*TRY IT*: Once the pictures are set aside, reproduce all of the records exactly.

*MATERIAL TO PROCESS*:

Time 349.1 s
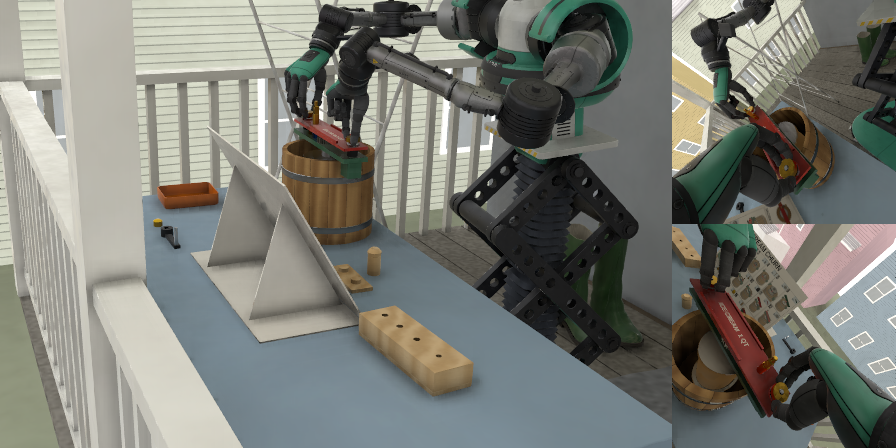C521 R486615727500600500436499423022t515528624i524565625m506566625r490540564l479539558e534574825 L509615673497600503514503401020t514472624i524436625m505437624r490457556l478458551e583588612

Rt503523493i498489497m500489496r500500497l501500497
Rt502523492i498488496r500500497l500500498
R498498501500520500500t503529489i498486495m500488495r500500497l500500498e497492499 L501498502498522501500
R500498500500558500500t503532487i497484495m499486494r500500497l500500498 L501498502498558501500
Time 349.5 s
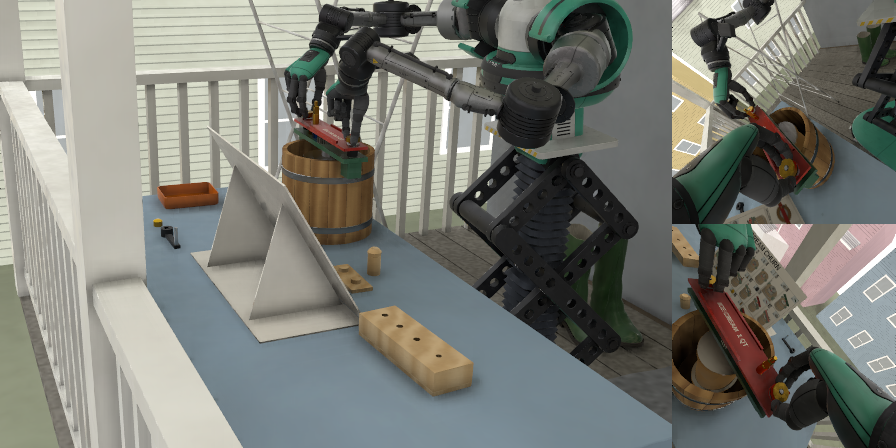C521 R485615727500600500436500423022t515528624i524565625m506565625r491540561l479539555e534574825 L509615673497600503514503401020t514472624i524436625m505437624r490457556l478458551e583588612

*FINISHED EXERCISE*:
Time 349.1 s
C521 R486615727500600500436499423022t515528624i524565625m506566625r490540564l479539558e534574825 L509615673497600503514503401020t514472624i524436625m505437624r490457556l478458551e583588612

Rt503523493i498489497m500489496r500500497l501500497
Rt502523492i498488496r500500497l500500498
R498498501500520500500t503529489i498486495m500488495r500500497l500500498e497492499 L501498502498522501500
R500498500500558500500t503532487i497484495m499486494r500500497l500500498 L501498502498558501500
Time 349.5 s
C521 R485615727500600500436500423022t515528624i524565625m506565625r491540561l479539555e534574825 L509615673497600503514503401020t514472624i524436625m505437624r490457556l478458551e583588612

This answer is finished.